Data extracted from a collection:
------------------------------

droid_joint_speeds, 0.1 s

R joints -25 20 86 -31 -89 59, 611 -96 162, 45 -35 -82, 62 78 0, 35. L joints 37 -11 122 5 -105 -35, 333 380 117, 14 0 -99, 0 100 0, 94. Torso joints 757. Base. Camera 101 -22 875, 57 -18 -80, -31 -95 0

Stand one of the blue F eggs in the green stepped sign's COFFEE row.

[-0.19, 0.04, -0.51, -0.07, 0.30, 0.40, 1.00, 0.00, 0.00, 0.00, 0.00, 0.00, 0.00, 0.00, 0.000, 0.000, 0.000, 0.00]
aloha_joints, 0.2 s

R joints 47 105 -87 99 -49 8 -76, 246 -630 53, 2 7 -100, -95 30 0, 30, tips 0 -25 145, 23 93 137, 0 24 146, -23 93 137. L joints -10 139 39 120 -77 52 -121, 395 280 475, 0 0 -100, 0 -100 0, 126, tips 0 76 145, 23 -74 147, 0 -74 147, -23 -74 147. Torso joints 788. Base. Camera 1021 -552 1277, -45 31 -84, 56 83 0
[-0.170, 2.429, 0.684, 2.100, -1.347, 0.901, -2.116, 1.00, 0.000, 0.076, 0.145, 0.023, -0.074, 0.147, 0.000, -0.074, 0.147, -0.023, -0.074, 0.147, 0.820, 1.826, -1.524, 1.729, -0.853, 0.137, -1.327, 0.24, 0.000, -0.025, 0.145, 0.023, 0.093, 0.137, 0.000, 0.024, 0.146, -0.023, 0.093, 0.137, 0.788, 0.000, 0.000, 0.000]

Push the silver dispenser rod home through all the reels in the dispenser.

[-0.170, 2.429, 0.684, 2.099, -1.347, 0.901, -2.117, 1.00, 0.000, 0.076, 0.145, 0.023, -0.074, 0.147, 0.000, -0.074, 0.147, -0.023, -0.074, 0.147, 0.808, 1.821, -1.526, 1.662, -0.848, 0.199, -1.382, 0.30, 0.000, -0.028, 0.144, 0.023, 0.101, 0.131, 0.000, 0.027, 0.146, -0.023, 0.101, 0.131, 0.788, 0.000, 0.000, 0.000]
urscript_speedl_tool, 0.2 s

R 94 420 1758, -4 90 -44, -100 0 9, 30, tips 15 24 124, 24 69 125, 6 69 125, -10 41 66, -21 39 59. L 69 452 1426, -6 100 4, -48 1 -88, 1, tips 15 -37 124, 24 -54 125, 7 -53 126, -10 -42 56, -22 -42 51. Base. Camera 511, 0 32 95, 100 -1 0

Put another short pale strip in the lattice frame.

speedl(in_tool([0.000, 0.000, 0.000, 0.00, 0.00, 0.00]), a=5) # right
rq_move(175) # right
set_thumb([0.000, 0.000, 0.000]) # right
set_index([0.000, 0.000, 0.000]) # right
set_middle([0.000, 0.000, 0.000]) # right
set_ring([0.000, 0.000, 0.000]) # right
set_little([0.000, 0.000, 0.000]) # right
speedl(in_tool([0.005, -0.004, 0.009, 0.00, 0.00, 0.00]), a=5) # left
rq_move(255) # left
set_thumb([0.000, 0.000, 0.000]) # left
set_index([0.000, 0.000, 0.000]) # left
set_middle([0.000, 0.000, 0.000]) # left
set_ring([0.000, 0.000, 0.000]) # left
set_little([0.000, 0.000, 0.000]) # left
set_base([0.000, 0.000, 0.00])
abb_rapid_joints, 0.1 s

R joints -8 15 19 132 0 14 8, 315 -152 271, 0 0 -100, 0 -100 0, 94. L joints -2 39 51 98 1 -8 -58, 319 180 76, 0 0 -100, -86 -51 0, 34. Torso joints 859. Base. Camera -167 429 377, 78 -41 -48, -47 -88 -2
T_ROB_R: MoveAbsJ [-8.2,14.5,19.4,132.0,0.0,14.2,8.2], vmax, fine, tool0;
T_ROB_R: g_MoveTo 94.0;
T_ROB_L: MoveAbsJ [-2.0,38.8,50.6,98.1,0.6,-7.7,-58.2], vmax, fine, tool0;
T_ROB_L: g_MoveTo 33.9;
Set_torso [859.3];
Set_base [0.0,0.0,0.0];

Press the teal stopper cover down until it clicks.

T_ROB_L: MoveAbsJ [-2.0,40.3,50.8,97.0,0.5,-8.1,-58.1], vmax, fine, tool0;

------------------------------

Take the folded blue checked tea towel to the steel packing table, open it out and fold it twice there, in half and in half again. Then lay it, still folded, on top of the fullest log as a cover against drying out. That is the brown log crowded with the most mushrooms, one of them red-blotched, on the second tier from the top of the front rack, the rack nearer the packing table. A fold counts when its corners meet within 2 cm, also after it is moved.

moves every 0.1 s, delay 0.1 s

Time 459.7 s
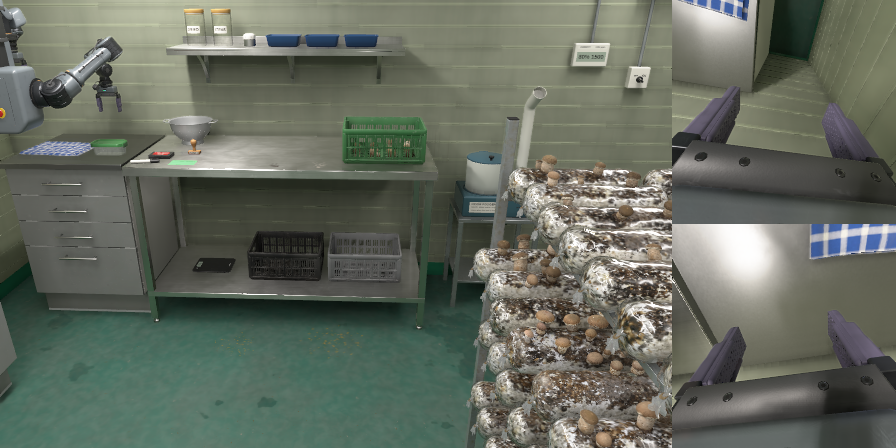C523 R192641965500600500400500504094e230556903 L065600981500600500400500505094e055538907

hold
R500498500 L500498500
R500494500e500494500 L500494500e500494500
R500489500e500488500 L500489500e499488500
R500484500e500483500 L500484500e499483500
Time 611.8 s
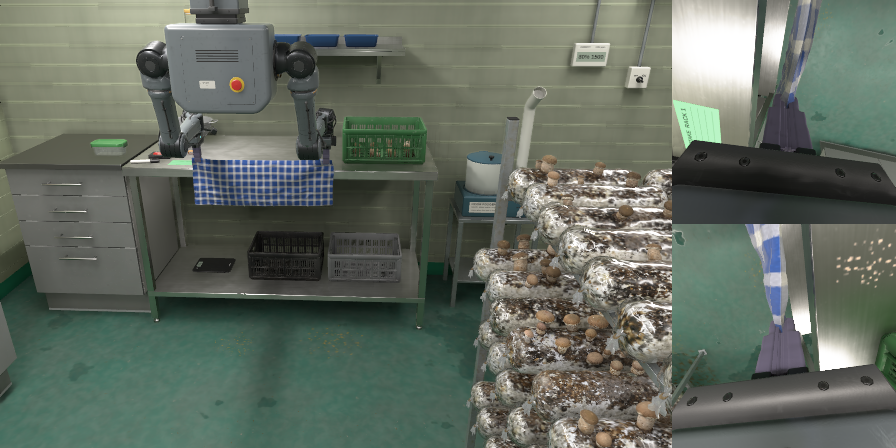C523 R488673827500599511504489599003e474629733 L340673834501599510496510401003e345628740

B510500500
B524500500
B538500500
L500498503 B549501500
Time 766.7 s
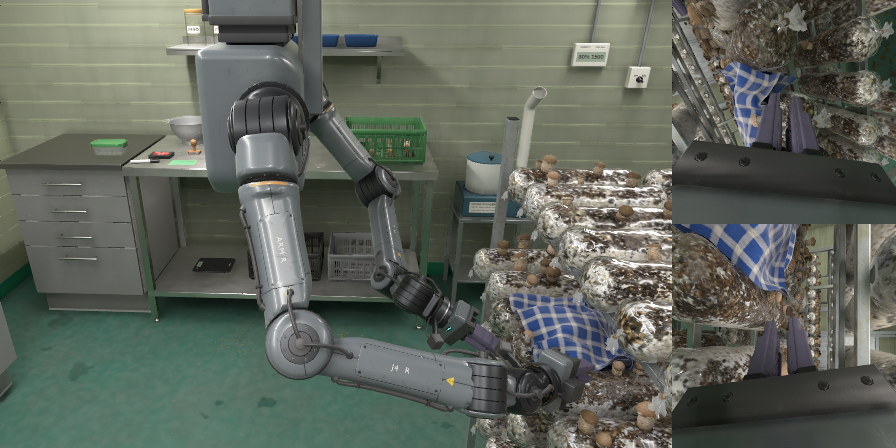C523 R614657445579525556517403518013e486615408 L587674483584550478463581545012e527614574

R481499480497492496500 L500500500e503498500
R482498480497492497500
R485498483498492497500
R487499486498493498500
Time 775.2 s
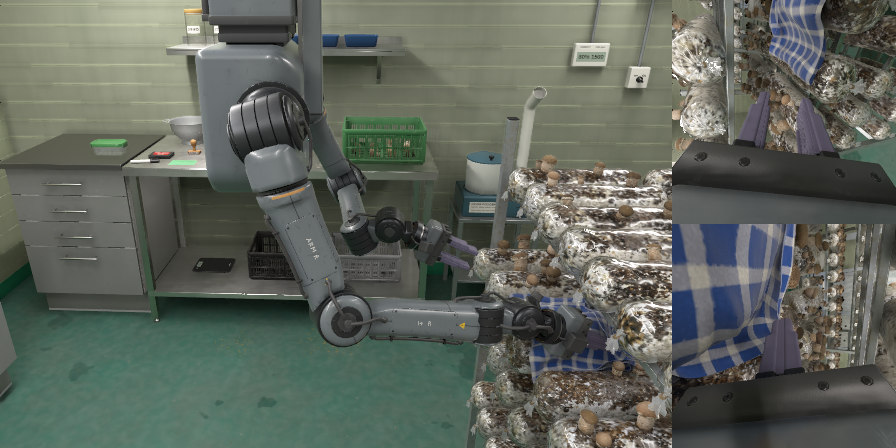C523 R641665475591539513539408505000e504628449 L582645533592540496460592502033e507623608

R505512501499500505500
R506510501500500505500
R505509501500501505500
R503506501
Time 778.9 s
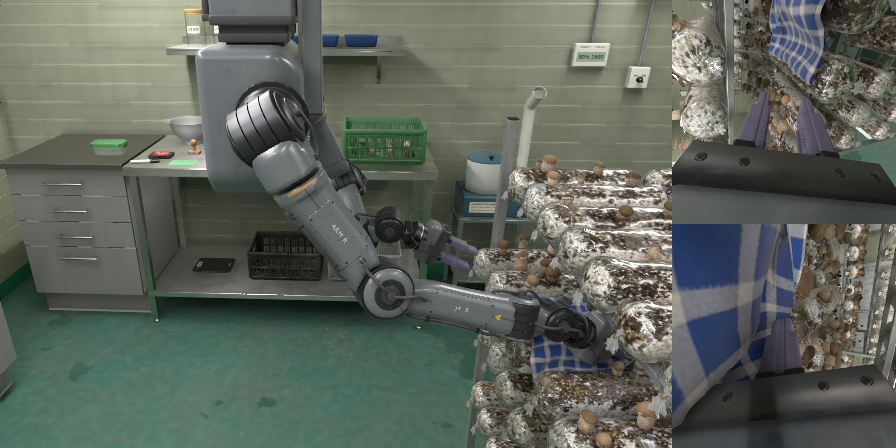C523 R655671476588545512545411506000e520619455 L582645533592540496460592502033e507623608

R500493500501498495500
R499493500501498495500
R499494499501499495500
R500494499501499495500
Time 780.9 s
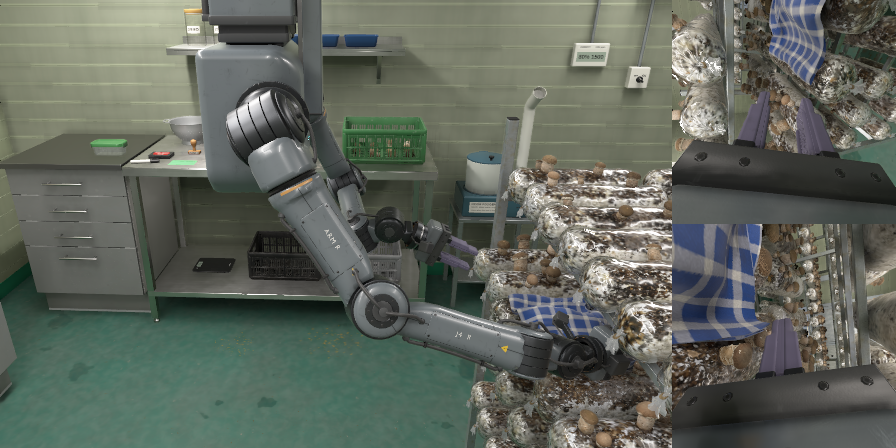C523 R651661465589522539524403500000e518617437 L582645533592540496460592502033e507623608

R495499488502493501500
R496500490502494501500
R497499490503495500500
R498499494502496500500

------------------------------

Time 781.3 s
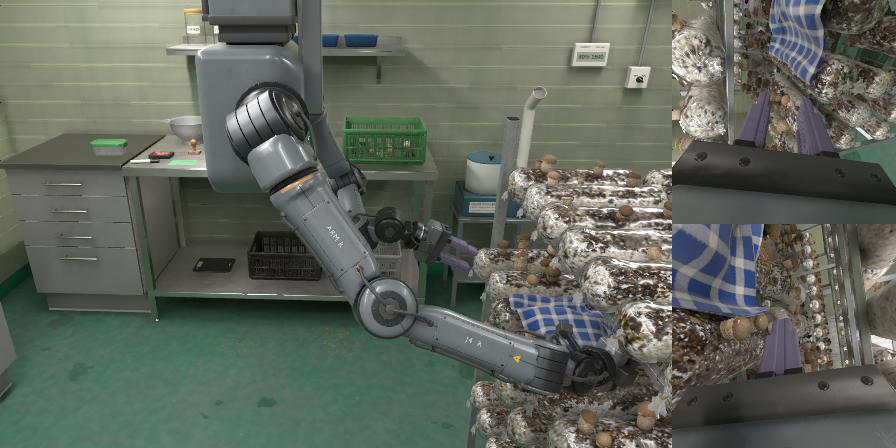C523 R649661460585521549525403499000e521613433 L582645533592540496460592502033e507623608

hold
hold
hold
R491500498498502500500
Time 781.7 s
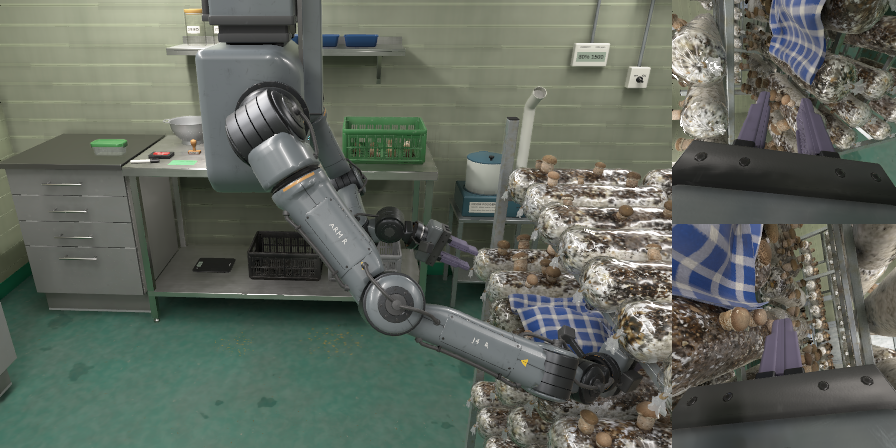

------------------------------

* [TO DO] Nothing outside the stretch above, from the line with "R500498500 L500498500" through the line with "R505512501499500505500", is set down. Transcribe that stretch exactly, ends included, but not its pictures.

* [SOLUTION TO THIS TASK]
R500498500 L500498500
R500494500e500494500 L500494500e500494500
R500489500e500488500 L500489500e499488500
R500484500e500483500 L500484500e499483500
Time 611.8 s
C523 R488673827500599511504489599003e474629733 L340673834501599510496510401003e345628740

B510500500
B524500500
B538500500
L500498503 B549501500
Time 766.7 s
C523 R614657445579525556517403518013e486615408 L587674483584550478463581545012e527614574

R481499480497492496500 L500500500e503498500
R482498480497492497500
R485498483498492497500
R487499486498493498500
Time 775.2 s
C523 R641665475591539513539408505000e504628449 L582645533592540496460592502033e507623608

R505512501499500505500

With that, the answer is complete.